Model checkpoints are released at huggingface:
Property |
Details |
ALMA - 7B |
Base Model Link: [haoranxu/ALMA - 7B](https://huggingface.co/haoranxu/ALMA - 7B), LoRA Link: - |
ALMA - 7B - LoRA |
Base Model Link: [haoranxu/ALMA - 7B - Pretrain](https://huggingface.co/haoranxu/ALMA - 7B - Pretrain), LoRA Link: [haoranxu/ALMA - 7B - Pretrain - LoRA](https://huggingface.co/haoranxu/ALMA - 7B - Pretrain - LoRA) |
ALMA - 7B - R (NEW!) |
Base Model Link: [haoranxu/ALMA - 7B - R (LoRA merged)](https://huggingface.co/haoranxu/ALMA - 7B - R), LoRA Link: - |
ALMA - 13B |
Base Model Link: [haoranxu/ALMA - 13B](https://huggingface.co/haoranxu/ALMA - 13B), LoRA Link: - |
ALMA - 13B - LoRA |
Base Model Link: [haoranxu/ALMA - 13B - Pretrain](https://huggingface.co/haoranxu/ALMA - 13B - Pretrain), LoRA Link: [haoranxu/ALMA - 13B - Pretrain - LoRA](https://huggingface.co/haoranxu/ALMA - 13B - Pretrain - LoRA) |
ALMA - 13B - R (NEW!) |
Base Model Link: [haoranxu/ALMA - 13B - R (LoRA merged)](https://huggingface.co/haoranxu/ALMA - 13B - R), LoRA Link: - |
Note that ALMA - 7B - Pretrain
and ALMA - 13B - Pretrain
are NOT translation models. They only experience stage 1 monolingual fine - tuning (20B tokens for the 7B model and 12B tokens for the 13B model), and should be utilized in conjunction with their LoRA models.

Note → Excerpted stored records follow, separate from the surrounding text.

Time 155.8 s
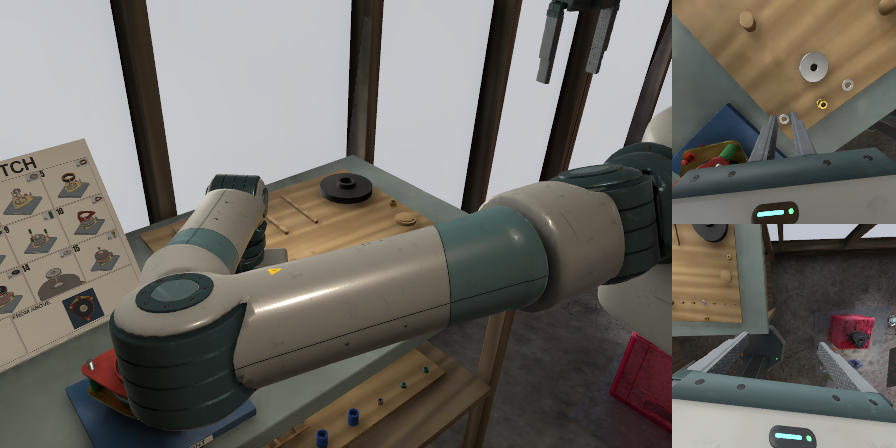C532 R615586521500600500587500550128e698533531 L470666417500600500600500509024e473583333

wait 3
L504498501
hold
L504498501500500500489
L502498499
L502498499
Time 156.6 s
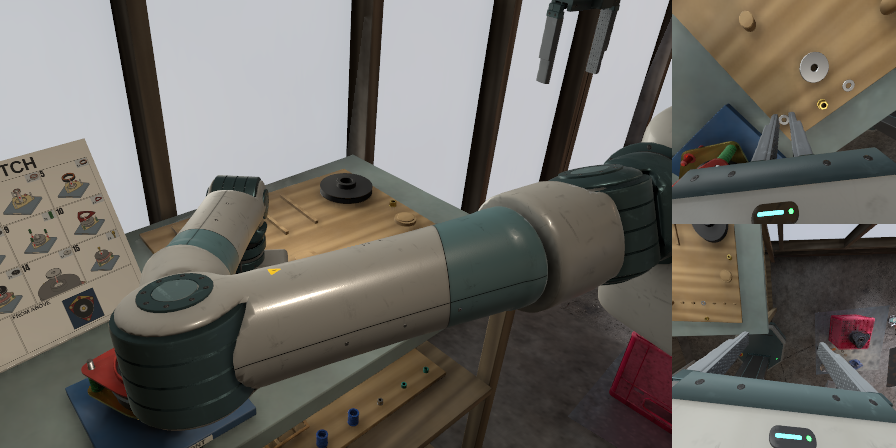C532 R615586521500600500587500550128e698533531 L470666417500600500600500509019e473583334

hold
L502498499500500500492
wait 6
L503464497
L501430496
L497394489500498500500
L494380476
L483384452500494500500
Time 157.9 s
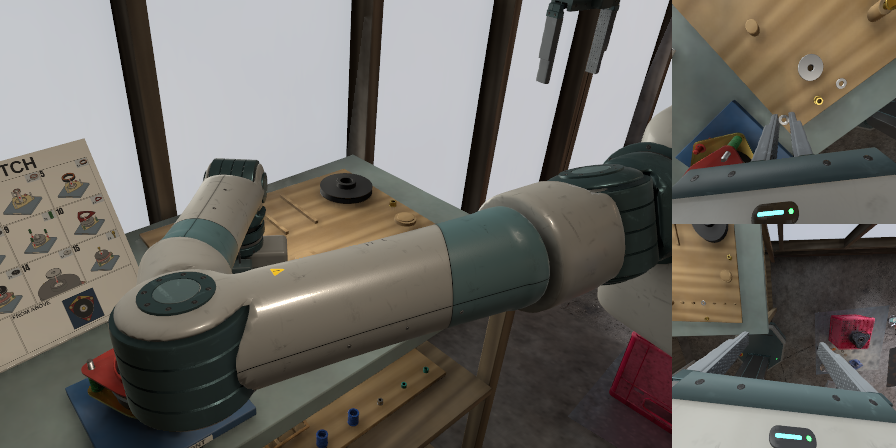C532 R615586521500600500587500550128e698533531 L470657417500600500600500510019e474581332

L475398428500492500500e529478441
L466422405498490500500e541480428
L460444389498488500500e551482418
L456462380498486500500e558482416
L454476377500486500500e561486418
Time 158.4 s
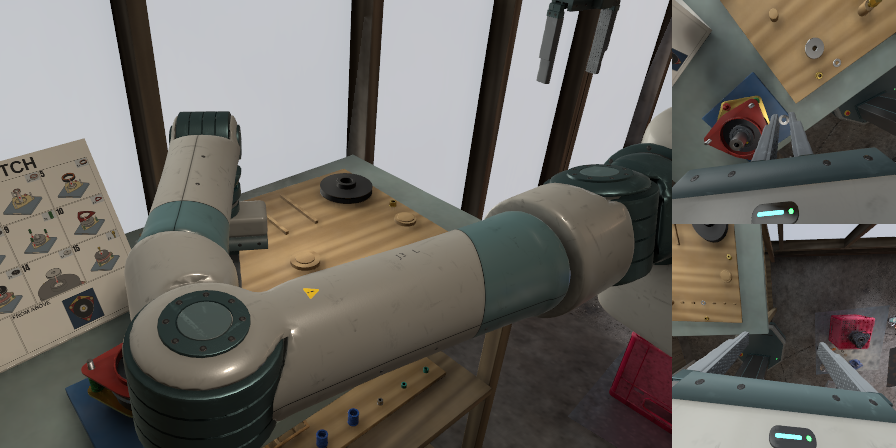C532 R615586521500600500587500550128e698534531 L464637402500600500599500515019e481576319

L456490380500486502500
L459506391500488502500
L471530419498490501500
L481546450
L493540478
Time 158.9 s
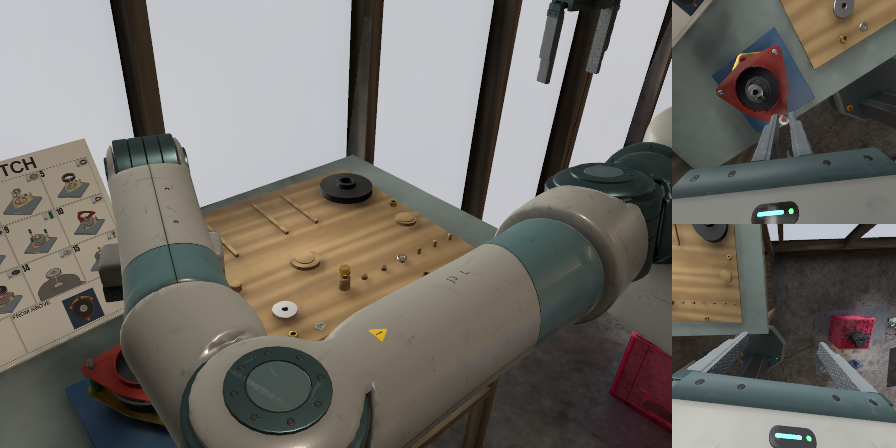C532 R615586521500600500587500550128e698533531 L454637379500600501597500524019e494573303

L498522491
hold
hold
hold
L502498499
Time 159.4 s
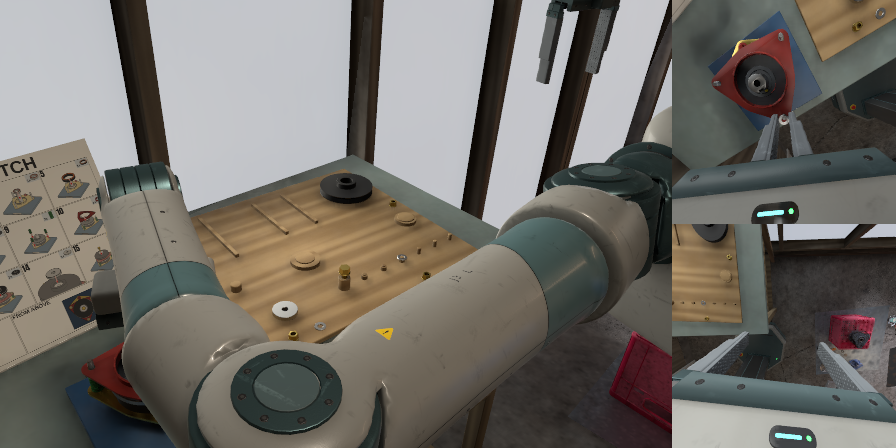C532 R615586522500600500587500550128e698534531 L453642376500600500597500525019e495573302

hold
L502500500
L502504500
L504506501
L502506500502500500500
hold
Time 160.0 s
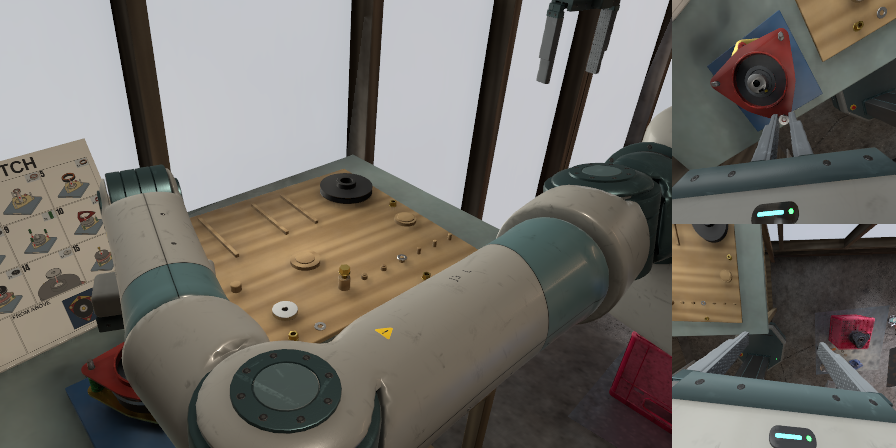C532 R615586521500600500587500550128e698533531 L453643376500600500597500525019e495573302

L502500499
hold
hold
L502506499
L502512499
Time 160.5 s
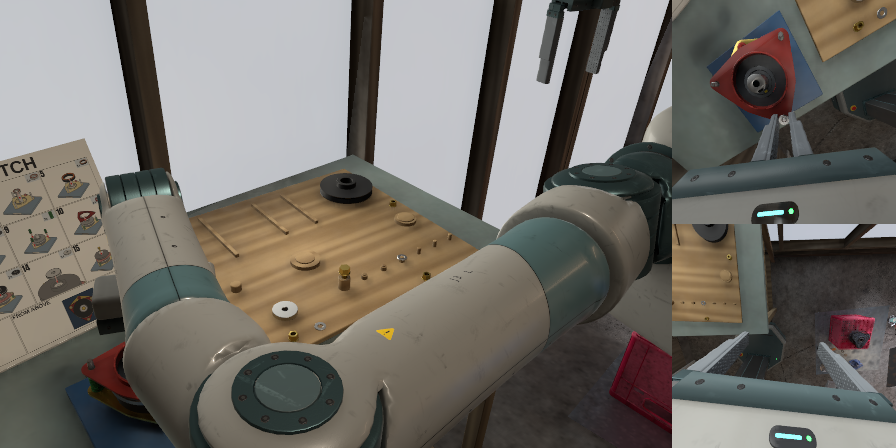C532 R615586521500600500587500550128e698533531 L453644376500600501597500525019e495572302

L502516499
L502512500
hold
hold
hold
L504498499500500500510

Datasets used by ALMA and ALMA - R are also released at huggingface now (NEW!)
Property |
Train / Validation |
Test |
Human - Written Parallel Data (ALMA) |
[train and validation](https://huggingface.co/datasets/haoranxu/ALMA - Human - Parallel) |
[WMT'22](https://huggingface.co/datasets/haoranxu/WMT22 - Test) |
Triplet Preference Data |
[train](https://huggingface.co/datasets/haoranxu/ALMA - R - Preference) |
[WMT'22](https://huggingface.co/datasets/haoranxu/WMT22 - Test) and [WMT'23](https://huggingface.co/datasets/haoranxu/WMT23 - Test) |
Please find more details in our GitHub repository
🔧 Technical Details
The text does not provide specific technical details, so this section is skipped.
📄 License
The project is licensed under the MIT license.